Когда они стояли на палубе парохода «Сенатор», Пирс из осторожности не убирал руки с талии Жоржетты, затянутой в палевый бархат. С таким нравом она вполне могла в последний момент спрыгнуть за борт!

«Сенатор» был видавшим виды судном с низкой посадкой, и можно было во всех подробностях разглядеть лица супругов Гейбл, явившихся проводить Кингстонов. Мистер Гейбл степенно кивал и махал рукой, но выглядел не слишком довольным: его багаж все еще не разгрузили. Миссис Гейбл улыбалась Жоржетте, которая, к недоумению Пирса, заливалась слезами. Потом ему пришло в голову, что это часть ее игры.

Наконец достойная леди обратила свой взор к Пирсу — и помрачнела. Это повторялось раз за разом с тех пор, как он наотрез отказался оставить жену на ее попечении до возвращения из Сакраменто. Разумеется, миссис Гейбл понятия не имела о том, что Жоржетта спала и видела, как бы сбежать в Луизиану. Приходилось не спускать с нее глаз ни одной минуты.

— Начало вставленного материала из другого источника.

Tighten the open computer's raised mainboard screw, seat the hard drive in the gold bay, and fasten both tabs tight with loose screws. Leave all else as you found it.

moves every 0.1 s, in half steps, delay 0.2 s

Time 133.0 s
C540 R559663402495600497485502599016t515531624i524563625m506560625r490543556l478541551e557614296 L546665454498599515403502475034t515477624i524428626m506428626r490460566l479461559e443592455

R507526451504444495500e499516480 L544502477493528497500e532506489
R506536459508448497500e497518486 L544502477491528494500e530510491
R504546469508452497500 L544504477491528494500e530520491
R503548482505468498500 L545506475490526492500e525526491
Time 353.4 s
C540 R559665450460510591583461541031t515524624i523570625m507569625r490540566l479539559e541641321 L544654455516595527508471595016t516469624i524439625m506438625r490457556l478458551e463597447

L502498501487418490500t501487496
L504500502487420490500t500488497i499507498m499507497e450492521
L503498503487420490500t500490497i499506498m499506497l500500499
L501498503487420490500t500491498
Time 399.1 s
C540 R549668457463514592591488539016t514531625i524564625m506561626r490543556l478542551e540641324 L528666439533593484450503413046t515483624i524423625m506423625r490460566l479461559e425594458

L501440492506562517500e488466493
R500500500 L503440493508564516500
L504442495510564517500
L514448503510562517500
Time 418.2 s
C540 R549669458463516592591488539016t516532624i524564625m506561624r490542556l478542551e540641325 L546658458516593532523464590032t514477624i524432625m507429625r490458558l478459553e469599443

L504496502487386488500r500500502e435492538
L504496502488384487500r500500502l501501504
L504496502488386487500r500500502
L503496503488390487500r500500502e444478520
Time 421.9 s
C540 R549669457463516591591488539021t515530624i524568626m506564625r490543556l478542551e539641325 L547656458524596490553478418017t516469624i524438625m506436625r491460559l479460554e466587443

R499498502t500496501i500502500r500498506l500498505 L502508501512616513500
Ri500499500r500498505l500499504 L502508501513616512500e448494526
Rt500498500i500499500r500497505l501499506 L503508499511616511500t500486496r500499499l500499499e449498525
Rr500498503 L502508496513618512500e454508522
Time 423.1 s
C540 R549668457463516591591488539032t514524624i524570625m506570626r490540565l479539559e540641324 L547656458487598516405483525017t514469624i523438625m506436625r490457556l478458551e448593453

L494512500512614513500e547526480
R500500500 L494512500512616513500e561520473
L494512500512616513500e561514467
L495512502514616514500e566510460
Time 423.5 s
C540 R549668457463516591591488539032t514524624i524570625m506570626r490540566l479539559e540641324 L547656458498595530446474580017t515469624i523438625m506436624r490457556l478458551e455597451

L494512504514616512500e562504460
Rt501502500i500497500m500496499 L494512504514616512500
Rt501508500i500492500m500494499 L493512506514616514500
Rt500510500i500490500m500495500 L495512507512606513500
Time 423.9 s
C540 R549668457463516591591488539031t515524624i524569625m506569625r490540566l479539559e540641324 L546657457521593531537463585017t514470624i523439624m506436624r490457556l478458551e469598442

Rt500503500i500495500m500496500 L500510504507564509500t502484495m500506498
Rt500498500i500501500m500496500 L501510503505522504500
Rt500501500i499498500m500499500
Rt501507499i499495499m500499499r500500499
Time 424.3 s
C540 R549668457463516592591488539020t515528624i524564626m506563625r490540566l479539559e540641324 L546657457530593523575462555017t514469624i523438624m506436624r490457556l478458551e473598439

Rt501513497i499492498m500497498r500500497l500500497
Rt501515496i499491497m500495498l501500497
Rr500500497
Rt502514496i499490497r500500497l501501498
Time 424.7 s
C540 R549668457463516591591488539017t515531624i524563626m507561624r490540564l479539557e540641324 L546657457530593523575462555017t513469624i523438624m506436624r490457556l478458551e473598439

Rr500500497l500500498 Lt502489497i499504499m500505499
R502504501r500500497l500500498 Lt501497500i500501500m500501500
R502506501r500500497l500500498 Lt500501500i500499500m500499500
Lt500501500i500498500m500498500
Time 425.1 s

Накануне Пирс позволил ей послать письма отцу и братьям: в Новый Орлеан и в Натчез, — но знал, что это не изменило ее намерений.

Расстояние до пристани все увеличивалось, колеса вертелись все быстрее — и скоро Гейблы вместе с другими провожающими исчезли из виду. Жоржетта достала из ридикюля кружевной платочек, вытерла глаза изящным жестом истинной леди, и Пирс снова задался вопросом, как можно так преобразиться с помощью нескольких обручей и куска бархата. Даже выражение лица у нее изменилось. Теперь оно было спокойным, нежным и преисполненным очарования.

— Не могу не восхищаться твоим актерским даром, дорогая, — заметил он с иронией. — Ты так натурально рыдала, что Гейблы теперь считают меня тираном и деспотом.

— Каковым ты, конечно же, не являешься, — в тон ему ответила она. — Полагаю, теперь ты можешь немного передохнуть от неусыпного надзора за мной. В таком наряде мне не проплыть и нескольких футов — как, без сомнения, и было задумано.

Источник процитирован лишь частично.